Droga, asse Roma-Sudamerica: la 'roba' nel latte in polvere


Droga, asse Roma-Sudamerica: la 'roba' nel latte in polvere
26/01/2010, 16:01

Utilizzavano confezioni di latte in polvere e addirittura reggiseni per fare arrivare la droga dal Sudamerica in Italia in particolare nella zona del litorale e nei quartieri a sud di Roma. I carabinieri del Nucleo investigativo di Ostia guidati dal colonnello Giuseppe Lagala, hanno smantellato due organizzazioni, effettuando 26 arresti, che dal Paraguay Venezuela e Colombia facevano arrivare fiumi di cocaina e hashish. I militari hanno sequestrato beni per circa 1 milione di euro tra cui una villetta, un'appartamento, auto e moto. Una delle due organizzazioni faceva capo ai fratelli Fasciani, Giuseppe e Carmine, esponenti di spicco della malavita romana. Gli investigatori hanno accertato che Carmine, attualmente detenuto a Napoli, si era fatto ricoverare in una comunita' di recupero per tossicodipendenti a Latina sfruttando un certificato medico falso, dove continuava a cedere droga.
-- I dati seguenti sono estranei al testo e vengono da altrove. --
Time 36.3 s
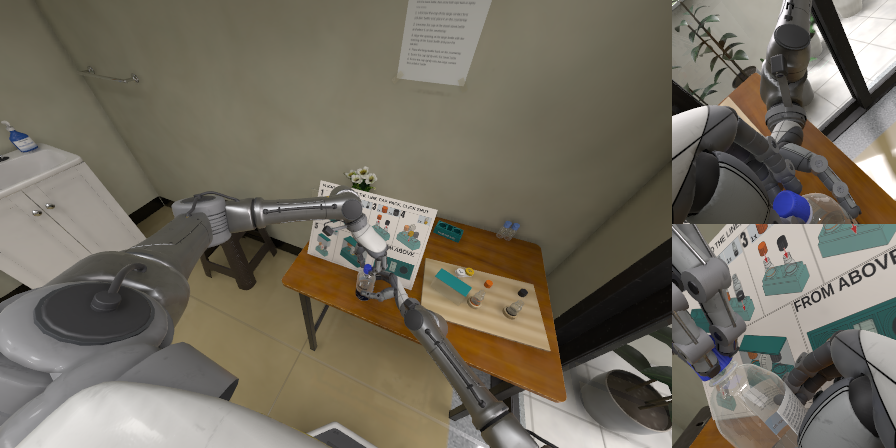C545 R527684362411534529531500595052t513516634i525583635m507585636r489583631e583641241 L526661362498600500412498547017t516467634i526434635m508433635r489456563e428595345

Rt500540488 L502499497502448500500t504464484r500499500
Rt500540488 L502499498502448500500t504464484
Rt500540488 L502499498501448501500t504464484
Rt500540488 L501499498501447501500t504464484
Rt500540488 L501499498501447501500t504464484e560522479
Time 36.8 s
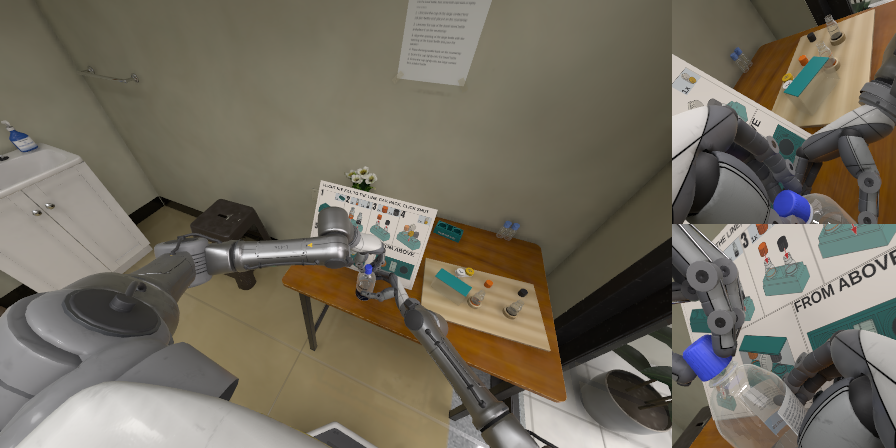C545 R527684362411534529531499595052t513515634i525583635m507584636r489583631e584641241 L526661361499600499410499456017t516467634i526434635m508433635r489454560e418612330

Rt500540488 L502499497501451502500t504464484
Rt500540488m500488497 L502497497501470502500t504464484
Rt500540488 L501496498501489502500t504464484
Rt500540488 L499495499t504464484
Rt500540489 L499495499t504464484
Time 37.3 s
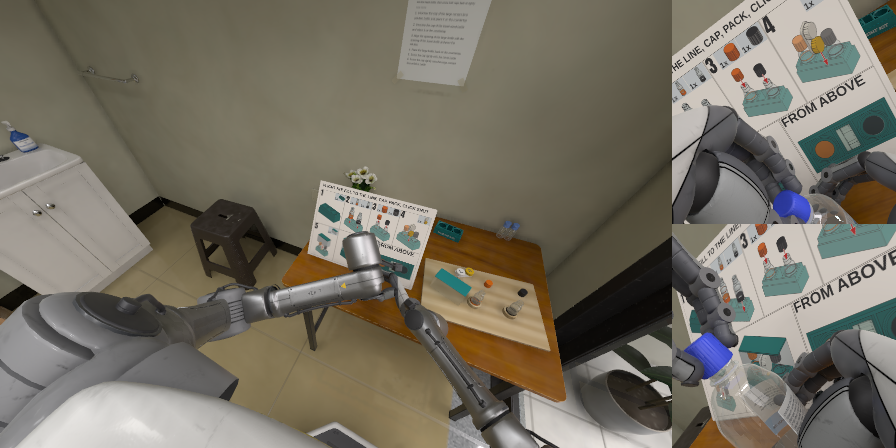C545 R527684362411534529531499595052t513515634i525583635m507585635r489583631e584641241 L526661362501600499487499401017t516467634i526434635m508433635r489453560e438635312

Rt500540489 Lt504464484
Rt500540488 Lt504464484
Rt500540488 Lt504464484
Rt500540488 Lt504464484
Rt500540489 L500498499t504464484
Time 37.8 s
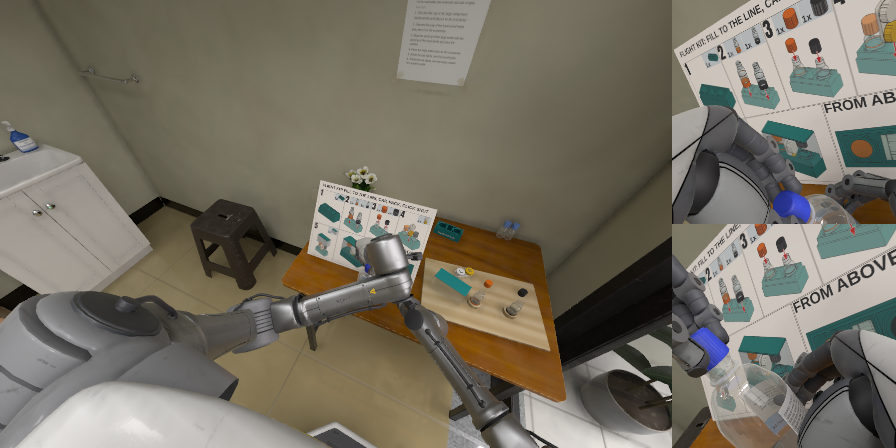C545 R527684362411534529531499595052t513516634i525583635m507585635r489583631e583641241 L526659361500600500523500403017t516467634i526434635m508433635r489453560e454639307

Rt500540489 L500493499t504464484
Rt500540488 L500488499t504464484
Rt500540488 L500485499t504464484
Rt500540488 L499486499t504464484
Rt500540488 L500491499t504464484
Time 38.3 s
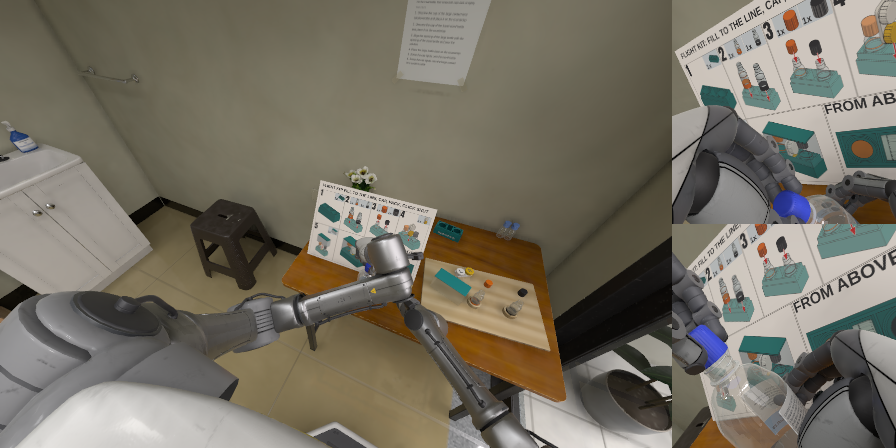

Il secondo sodalizio criminale faceva arrivare la droga dal Paraguay attraverso ovuli ma in un caso anche in un modo piu' originale: circa 1 chilo di cocaina, nascosto in un abbondante reggiseno indossato da una donna sudamericana. ''Questa indagine - ha spiegato il procuratore aggiunto Giancarlo Capaldo - ha consentito di raggiungere un altro importante obiettivo alla lotta alla criminalita' organizzata proprio ad Ostia, una delle aree piu' esposte alle infiltrazioni mafiose''.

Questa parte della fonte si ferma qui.